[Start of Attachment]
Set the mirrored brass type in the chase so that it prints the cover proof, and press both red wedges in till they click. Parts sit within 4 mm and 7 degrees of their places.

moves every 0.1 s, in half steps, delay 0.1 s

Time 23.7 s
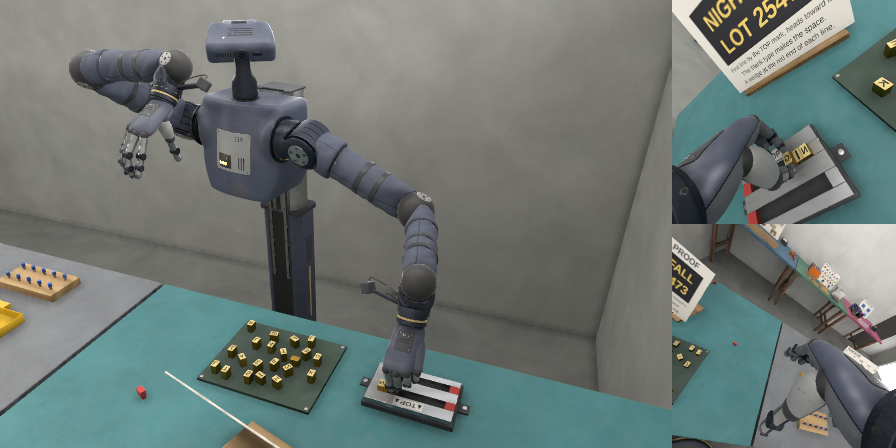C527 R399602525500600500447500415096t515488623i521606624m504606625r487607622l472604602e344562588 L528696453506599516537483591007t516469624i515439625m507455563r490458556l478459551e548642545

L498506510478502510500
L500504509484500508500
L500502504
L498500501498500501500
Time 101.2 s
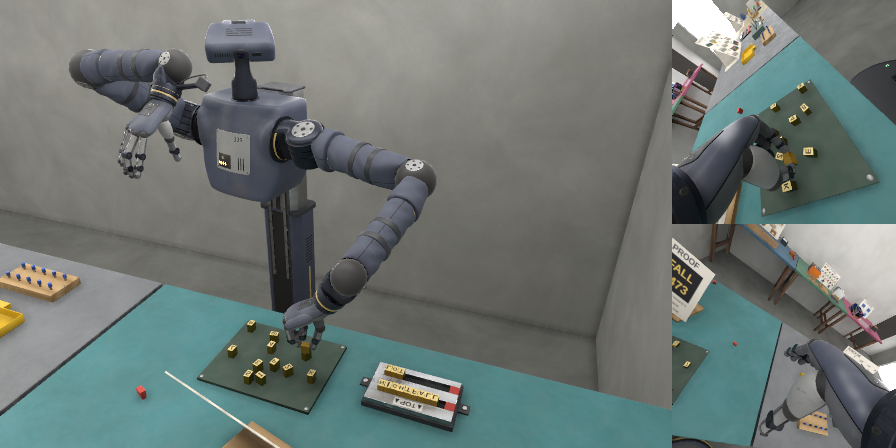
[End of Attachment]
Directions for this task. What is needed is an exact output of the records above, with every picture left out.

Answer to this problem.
Set the mirrored brass type in the chase so that it prints the cover proof, and press both red wedges in till they click. Parts sit within 4 mm and 7 degrees of their places.

moves every 0.1 s, in half steps, delay 0.1 s

Time 23.7 s
C527 R399602525500600500447500415096t515488623i521606624m504606625r487607622l472604602e344562588 L528696453506599516537483591007t516469624i515439625m507455563r490458556l478459551e548642545

L498506510478502510500
L500504509484500508500
L500502504
L498500501498500501500
Time 101.2 s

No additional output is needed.